The comprehensive study scrutinized a massive dataset derived from Epic electronic health records, the most widely utilized system across U.S. hospitals and clinics. Analyzing more than 140 million patient records spanning 2,067 hospitals and 47,100 outpatient clinics, researchers evaluated over 8 billion documented interactions between patients and providers covering the period from January 2020 through December 2025. The findings provide unprecedented insights into the pandemic-driven acceleration and normalization of digital healthcare communications.

Published online in the Journal of the American Medical Association (JAMA) on June 22, 2026, the study reveals that patient messages routed through online portals more than doubled during this five-year window, increasing by a striking 153 percent. In stark contrast, traditional telephone communications decreased by 6 percent, signaling a fundamental shift in patient preference for digital messaging platforms over phone calls when managing appointments, test results, and ongoing treatments. Concurrently, the number of Americans with active Epic health records surged from 94 million in 2020 to 140 million in 2025, underscoring the rapid adoption of digital healthcare infrastructure nationwide.

Interestingly, the rise in digital portal usage has not come at the expense of in-person medical appointments. Instead, visits to healthcare providers have rebounded robustly since the pandemic’s height, stabilizing at an average of two to three office visits per patient annually. This coexistence of digital and physical care modalities suggests a hybrid model of healthcare delivery is emerging — one that enhances patient access and convenience while preserving the clinical benefits of face-to-face consultations.

The volume of patient-initiated messages has escalated sharply, with average annual communications rising from 2.2 per patient in early 2020 to 5.4 by late 2025. Senior investigator Michal A. Mankowski, PhD, assistant professor in the Department of Surgery at NYU Grossman School of Medicine, emphasized the significance of these findings, stating that digital health tools have become ingrained in everyday patient care rather than being peripheral or adjunct options. The increased accessibility to physicians and clinical staff suggests a shift toward more continuous, untethered healthcare interactions, no longer confined to scheduled appointments within traditional office hours.

Importantly, this new digital-first communication paradigm introduces additional operational complexity for healthcare providers. Co-investigator Dorry L. Segev, MD, PhD, professor and vice chair in Surgery at NYU Grossman, explained that digital workflows add layered demands atop established clinical duties. This necessitates forward-looking staffing strategies and innovative support systems to sustain provider efficiency and prevent burnout. Effective integration of messaging platforms, electronic clinical notes, online billing, and remote counseling are critical components in redesigning provider workflows for the digital age.

Dr. Segev highlighted the growing role of artificial intelligence in facilitating these transitions. NYU Langone is already implementing AI tools that expedite the drafting of clinical documentation and streamline provider communications, indicating a rapidly evolving technological ecosystem supporting modern medicine. AI-powered chatbots and content framing systems can reduce message complexity, enabling clinicians to focus on higher-value tasks while maintaining high-quality patient engagement and care continuity.

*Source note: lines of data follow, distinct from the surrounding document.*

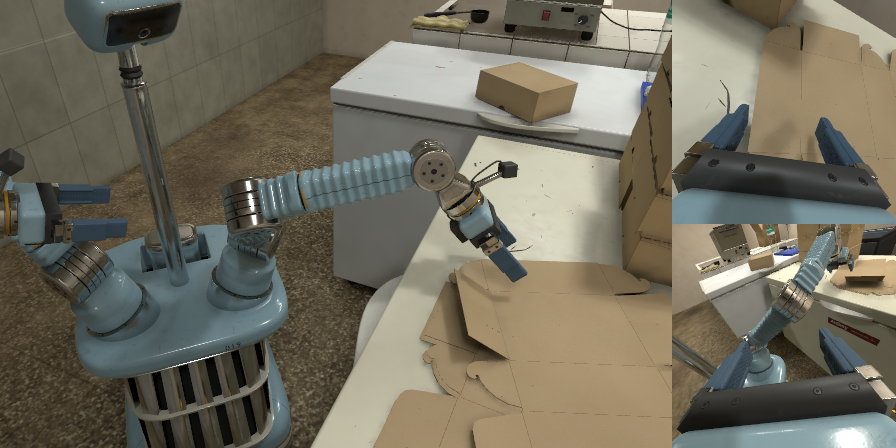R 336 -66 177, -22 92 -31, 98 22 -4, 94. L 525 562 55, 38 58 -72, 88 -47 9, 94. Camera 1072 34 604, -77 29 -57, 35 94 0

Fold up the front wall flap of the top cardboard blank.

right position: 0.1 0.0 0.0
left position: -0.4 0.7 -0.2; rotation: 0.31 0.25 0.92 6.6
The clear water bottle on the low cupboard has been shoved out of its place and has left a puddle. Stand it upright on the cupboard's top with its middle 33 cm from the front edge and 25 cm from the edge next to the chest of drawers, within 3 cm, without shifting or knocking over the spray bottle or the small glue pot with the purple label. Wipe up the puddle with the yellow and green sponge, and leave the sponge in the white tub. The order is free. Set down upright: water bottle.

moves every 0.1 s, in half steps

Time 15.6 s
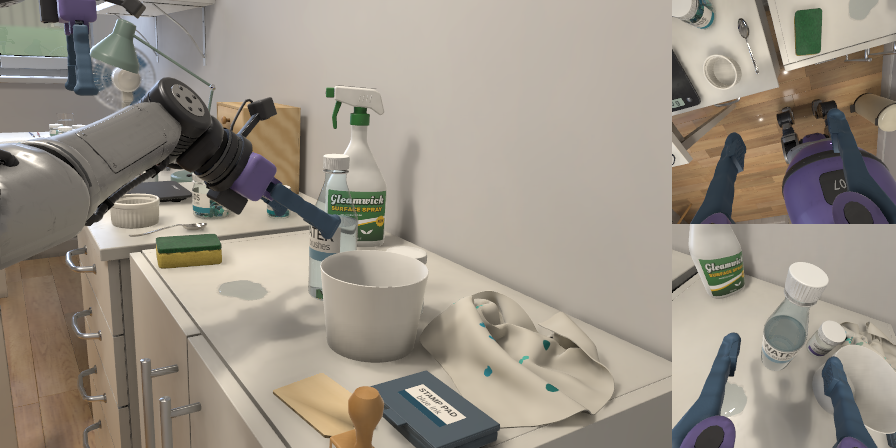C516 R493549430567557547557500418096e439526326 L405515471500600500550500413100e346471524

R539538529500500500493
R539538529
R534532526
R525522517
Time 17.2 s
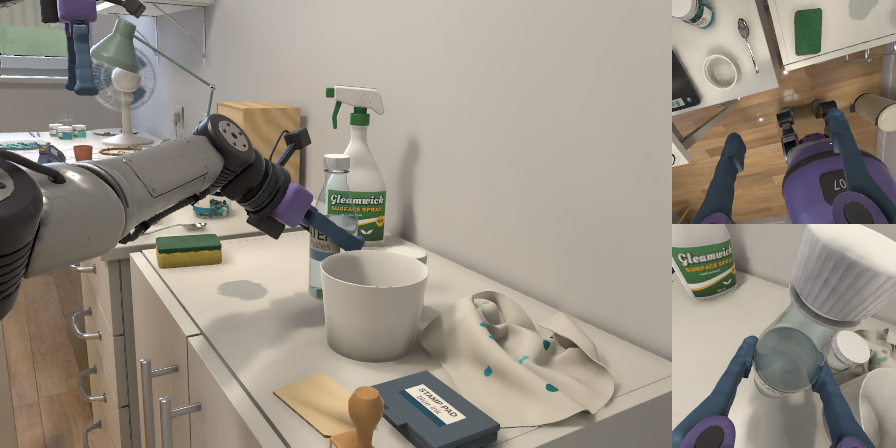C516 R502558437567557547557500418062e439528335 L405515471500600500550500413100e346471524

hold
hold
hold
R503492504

The vast scale and granularity of the Epic Cosmos dataset underpinning the study is notable. Covering over 300 million American patients’ records from a majority of Epic-using institutions, this repository offers a unique vantage point to analyze national healthcare trends. Despite Epic’s role as the largest electronic health record vendor, the study was conducted independently, with the company playing no direct role in data analysis to ensure scientific rigor and impartiality.

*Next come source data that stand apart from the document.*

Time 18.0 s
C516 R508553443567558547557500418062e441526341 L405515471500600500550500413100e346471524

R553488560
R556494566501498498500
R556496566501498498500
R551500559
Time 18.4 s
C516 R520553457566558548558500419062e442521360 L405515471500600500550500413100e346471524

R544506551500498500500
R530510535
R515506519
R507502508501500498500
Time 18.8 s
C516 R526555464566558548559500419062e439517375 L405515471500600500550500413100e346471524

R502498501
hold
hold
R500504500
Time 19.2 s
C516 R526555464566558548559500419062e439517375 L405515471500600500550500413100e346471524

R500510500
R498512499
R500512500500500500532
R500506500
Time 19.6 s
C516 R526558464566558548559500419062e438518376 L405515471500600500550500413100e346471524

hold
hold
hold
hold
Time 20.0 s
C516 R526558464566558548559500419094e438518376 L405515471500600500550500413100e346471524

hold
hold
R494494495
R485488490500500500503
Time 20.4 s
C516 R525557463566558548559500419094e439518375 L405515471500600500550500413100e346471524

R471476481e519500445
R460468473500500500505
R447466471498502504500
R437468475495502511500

Beyond confirming the marked increase in digital communications, the study quantified interaction volumes: between 2020 and 2025, patients booked at least 1.77 billion in-person visits through Epic systems, sent 1.34 billion messages to providers, and received 3.25 billion portal messages in return. Telephone calls totaled 1.59 billion, with 146 million telehealth video visits logged, illustrating the multiplicity of engagement channels coexisting in contemporary healthcare delivery.

Looking ahead, the NYU Langone research team plans to delve deeper into regional and outpatient clinic-specific digital usage trends. This next phase aims to generate actionable insights capable of informing operational planning, resource allocation, and the customization of digital health services according to local healthcare ecosystem characteristics.

This pioneering study affords a valuable roadmap for healthcare systems navigating the digital transformation prompted by the COVID-19 pandemic and sustained technological advances. By demonstrating how patients and providers seamlessly integrate online messaging and portals with conventional visits, the research heralds a new era in which healthcare is increasingly continuous, accessible beyond office hours, and optimized through technological augmentation.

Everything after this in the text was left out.